These are the key concepts you need to understand to accurately answer the question.

Trigonometric Identities
Understanding trigonometric identities is key to simplifying expressions in trigonometry. Trigonometric identities are equations that hold true for all values of the variables involved. These include fundamental identities like:
  • \(\tan t = \frac{\text{sin} t}{\text{cos} t} \)
  • \(\text{sec} t = \frac{1}{\text{cos} t} \)
  • The Pythagorean identity: \(\text{sin}^2 t + \text{cos}^2 t = 1 \)
By recognizing and applying these identities, you can simplify complex trigonometric expressions. In our exercise, understanding that \(\text{sec} t = \frac{1}{\text{cos} t} \) helped identify common factors to simplify the expressions.
This is a fundamental skill in trigonometry and becomes easier with practice.
Factoring
Factoring involves breaking down an expression into products of simpler expressions that multiply together to give the original expression. This is crucial for simplifying fractions. In our given problem, the numerator and the denominator share common factors: \(\text{sec} t \).
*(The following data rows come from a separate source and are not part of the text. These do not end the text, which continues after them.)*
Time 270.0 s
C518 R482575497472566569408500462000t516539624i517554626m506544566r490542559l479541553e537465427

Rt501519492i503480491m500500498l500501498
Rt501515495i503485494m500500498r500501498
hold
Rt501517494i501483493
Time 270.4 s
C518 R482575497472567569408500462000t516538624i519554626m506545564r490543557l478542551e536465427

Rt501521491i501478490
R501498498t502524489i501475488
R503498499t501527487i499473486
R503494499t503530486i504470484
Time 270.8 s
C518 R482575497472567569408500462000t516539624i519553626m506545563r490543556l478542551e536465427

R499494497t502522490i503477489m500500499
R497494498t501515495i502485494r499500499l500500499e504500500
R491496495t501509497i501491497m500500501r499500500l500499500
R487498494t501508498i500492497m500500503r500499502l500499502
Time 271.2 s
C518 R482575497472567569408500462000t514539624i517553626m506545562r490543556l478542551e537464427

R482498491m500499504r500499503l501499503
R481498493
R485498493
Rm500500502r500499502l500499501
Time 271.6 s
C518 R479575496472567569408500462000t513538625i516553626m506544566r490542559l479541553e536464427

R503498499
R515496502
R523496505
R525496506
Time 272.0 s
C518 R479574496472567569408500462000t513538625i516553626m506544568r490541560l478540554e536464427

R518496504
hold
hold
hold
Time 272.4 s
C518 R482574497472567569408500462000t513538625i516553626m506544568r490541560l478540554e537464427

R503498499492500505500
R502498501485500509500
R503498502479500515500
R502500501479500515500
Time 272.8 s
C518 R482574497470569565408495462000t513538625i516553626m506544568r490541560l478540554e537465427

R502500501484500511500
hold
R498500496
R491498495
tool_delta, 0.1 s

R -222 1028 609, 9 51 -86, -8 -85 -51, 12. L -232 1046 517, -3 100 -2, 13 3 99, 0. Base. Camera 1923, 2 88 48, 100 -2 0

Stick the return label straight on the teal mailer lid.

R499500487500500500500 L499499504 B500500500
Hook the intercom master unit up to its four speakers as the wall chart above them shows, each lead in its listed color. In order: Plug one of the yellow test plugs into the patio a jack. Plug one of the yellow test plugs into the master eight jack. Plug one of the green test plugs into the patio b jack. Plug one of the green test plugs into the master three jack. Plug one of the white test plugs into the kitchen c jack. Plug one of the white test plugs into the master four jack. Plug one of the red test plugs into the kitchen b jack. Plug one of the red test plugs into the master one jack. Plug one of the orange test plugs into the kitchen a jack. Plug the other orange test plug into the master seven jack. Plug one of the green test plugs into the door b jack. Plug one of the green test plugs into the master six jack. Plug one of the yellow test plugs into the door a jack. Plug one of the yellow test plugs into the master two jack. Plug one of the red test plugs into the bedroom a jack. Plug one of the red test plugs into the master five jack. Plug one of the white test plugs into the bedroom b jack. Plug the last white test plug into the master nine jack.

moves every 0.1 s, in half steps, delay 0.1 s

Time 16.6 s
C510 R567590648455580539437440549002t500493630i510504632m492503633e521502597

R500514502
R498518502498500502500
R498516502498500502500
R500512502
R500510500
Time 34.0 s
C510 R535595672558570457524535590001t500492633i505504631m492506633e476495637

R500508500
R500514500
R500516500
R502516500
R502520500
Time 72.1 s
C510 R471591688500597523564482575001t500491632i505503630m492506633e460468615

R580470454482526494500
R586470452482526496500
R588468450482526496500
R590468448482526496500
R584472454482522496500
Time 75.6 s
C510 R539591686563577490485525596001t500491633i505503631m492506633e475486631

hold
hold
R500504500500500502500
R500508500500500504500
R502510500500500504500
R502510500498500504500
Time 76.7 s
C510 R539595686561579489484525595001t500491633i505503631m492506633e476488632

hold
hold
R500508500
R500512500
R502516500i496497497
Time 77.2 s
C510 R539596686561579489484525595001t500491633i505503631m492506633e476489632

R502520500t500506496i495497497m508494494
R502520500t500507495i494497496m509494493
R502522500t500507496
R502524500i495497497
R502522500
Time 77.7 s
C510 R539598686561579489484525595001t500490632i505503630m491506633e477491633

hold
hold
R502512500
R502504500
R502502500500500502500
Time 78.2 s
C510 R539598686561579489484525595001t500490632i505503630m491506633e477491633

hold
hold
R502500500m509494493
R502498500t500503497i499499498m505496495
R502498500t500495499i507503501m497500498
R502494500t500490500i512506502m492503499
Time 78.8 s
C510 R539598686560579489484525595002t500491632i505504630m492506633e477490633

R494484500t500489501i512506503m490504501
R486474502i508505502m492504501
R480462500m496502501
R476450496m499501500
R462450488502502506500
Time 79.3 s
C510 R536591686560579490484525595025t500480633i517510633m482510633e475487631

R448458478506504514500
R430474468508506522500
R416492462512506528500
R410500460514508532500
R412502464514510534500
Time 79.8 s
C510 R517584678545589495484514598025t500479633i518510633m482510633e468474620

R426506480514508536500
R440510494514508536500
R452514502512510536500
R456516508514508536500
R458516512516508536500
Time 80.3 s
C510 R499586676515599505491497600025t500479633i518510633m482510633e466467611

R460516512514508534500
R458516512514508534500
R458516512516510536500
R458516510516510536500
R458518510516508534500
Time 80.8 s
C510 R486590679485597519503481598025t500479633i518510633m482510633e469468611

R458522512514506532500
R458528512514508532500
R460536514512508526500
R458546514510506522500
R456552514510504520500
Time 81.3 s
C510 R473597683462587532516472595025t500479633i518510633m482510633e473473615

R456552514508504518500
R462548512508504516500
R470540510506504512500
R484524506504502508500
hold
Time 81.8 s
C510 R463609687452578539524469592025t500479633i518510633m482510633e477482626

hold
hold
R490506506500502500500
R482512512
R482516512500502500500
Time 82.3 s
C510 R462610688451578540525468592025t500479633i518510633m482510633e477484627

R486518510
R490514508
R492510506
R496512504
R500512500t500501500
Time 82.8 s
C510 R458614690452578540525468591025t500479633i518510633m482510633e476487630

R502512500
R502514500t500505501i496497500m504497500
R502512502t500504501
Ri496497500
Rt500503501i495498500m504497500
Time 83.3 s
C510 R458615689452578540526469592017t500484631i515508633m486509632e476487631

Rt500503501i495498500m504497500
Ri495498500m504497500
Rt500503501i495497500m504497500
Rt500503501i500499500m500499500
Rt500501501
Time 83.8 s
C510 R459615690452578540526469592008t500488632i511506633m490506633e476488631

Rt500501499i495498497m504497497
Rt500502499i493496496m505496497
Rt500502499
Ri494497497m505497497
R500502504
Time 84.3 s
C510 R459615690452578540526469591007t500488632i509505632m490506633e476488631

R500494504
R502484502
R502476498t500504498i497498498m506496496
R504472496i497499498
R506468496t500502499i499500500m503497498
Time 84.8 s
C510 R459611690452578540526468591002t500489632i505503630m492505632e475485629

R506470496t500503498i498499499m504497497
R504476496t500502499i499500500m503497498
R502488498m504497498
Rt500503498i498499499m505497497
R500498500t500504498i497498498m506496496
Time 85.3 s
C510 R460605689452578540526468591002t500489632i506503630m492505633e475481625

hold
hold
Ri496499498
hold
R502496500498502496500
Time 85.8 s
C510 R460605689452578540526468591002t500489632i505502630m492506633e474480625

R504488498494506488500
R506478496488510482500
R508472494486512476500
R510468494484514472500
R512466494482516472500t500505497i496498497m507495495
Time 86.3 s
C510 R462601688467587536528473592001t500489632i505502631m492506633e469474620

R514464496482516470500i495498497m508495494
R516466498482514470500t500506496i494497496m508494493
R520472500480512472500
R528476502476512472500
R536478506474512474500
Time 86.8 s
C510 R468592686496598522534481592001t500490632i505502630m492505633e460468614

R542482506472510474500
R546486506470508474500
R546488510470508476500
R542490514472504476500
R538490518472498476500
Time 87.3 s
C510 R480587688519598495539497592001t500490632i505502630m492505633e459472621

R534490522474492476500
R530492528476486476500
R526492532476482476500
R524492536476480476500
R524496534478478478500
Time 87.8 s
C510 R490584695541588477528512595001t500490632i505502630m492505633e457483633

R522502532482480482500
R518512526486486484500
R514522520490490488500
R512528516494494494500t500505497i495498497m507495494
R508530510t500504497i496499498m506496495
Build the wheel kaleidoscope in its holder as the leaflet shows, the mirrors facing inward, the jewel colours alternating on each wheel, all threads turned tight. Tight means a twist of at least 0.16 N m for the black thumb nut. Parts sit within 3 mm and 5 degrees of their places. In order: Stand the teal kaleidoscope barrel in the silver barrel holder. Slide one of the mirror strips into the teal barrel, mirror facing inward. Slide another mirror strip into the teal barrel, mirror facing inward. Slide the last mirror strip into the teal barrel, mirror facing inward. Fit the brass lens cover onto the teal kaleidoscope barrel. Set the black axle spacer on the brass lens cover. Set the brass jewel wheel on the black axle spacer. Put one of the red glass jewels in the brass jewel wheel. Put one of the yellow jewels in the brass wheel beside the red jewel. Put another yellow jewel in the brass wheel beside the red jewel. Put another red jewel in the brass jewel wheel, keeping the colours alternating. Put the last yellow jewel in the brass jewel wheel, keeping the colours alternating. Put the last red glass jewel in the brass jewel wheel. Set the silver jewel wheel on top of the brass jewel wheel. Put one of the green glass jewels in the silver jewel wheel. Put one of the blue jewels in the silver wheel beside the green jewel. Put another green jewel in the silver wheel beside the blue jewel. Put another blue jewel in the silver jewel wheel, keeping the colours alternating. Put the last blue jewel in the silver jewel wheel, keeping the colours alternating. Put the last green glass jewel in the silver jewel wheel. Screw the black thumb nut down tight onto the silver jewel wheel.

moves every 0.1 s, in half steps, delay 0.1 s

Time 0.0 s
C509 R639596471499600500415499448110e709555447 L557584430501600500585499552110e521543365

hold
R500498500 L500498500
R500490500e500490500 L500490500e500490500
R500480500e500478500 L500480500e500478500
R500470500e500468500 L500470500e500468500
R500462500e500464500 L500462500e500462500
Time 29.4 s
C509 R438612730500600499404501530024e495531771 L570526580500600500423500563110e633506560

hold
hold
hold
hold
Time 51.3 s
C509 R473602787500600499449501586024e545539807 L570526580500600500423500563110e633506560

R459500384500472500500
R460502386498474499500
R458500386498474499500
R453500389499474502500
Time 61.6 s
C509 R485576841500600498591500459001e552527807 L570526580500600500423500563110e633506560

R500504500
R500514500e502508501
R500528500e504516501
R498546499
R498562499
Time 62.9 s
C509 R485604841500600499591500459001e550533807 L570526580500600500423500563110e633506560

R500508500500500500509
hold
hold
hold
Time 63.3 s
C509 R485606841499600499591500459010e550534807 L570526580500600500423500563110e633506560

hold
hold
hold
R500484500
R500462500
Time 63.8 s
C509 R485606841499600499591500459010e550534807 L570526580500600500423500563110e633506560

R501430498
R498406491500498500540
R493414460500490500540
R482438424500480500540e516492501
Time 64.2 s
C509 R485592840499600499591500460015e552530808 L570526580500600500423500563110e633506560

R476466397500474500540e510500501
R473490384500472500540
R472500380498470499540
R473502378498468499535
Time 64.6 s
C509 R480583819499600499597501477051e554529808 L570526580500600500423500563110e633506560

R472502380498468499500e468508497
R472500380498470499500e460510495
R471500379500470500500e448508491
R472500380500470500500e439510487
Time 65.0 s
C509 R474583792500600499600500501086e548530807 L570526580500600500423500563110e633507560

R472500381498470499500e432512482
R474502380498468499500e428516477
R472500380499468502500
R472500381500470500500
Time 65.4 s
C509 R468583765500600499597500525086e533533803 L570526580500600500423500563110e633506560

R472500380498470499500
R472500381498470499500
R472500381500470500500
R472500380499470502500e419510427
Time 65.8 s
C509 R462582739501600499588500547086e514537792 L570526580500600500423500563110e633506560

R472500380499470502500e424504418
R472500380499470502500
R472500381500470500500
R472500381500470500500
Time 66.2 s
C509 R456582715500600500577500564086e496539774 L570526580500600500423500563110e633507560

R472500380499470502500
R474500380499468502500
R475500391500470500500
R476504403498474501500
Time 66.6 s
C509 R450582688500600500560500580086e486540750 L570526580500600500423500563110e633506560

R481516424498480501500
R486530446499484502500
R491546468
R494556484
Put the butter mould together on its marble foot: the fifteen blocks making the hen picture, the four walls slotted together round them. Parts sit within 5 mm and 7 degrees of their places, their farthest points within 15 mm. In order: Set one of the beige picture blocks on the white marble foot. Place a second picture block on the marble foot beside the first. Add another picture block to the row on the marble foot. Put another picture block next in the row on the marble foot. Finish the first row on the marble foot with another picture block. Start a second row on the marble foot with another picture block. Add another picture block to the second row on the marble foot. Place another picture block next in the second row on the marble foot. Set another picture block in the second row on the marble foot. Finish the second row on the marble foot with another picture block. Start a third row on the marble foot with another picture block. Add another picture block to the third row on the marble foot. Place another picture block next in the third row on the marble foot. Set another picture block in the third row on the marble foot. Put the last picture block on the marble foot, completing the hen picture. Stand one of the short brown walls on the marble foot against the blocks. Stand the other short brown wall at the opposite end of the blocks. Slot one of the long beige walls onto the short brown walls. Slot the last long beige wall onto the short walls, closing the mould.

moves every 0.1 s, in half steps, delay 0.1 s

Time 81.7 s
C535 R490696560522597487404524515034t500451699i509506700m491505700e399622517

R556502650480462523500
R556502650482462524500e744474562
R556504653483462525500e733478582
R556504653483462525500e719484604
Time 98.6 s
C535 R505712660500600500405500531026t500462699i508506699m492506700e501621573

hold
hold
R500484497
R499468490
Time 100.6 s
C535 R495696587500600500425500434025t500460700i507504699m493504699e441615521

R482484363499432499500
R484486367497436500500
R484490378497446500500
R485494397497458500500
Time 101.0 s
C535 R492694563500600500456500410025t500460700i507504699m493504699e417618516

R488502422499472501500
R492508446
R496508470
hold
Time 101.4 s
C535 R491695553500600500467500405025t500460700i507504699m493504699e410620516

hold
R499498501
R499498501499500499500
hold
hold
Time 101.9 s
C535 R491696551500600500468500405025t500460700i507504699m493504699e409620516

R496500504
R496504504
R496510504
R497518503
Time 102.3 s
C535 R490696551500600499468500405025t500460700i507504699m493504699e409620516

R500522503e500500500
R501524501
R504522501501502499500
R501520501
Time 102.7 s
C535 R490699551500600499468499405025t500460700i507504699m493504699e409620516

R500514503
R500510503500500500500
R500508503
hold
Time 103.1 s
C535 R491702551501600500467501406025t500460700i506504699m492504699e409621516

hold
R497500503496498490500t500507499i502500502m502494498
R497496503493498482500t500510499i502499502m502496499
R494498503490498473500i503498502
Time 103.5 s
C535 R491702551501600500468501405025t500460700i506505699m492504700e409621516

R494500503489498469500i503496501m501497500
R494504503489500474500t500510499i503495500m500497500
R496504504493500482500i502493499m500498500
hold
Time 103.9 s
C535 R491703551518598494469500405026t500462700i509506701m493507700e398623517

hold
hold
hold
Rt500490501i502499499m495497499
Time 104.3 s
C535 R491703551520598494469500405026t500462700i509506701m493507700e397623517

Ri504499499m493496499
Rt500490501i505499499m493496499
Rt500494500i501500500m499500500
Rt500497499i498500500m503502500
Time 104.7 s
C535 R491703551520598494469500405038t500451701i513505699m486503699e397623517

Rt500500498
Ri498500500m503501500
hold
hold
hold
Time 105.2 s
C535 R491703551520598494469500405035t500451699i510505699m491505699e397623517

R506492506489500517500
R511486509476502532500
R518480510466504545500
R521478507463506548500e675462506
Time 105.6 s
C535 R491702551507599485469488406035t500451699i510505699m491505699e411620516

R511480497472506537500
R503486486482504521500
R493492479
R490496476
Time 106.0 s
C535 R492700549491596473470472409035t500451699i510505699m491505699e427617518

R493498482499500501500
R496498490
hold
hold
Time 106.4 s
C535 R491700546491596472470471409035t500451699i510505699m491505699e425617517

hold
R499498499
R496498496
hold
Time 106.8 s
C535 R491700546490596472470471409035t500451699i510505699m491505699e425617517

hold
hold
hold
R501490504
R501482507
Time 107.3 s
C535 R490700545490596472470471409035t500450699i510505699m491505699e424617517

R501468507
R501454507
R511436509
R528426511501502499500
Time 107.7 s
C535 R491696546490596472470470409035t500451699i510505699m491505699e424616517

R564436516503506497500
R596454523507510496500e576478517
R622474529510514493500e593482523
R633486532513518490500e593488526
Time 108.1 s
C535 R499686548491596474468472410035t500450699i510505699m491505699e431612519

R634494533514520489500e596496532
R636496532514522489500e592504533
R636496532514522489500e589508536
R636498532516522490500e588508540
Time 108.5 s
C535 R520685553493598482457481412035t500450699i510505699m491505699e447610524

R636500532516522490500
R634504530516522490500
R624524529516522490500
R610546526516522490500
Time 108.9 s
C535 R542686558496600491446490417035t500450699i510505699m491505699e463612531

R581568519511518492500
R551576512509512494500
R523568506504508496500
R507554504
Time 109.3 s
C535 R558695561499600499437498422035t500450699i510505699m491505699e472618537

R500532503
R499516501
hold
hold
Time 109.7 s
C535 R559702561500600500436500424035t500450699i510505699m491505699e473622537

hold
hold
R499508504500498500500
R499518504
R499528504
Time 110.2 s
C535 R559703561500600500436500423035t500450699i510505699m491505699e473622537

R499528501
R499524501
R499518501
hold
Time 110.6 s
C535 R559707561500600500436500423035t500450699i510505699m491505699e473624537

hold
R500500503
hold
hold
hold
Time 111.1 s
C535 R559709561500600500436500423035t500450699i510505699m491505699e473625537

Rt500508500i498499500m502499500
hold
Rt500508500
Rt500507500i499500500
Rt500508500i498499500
We rewrite each term to make these factors more obvious:
  • Numerator: \(\text{4 tan t sec t + 2 sec t = 2 sec t( 2 tan t + 1 )} \)
  • Denominator: \(\text{6 tan t sec t + 2 sec t = 2 sec t( 3 tan t + 1 )} \)
Next, by factoring out \(\text{2 sec t} \), we simplify the expression easily.
Thus, it becomes \(\frac{2 sec t(2 tan t + 1)}{2 sec t(3 tan t + 1)} \), which further simplifies to \(\frac{2 tan t + 1}{3 tan t + 1} \) after canceling \(\text{2 sec t} \). This step is crucial for straightforward simplification and shows the elegance of trigonometric factoring.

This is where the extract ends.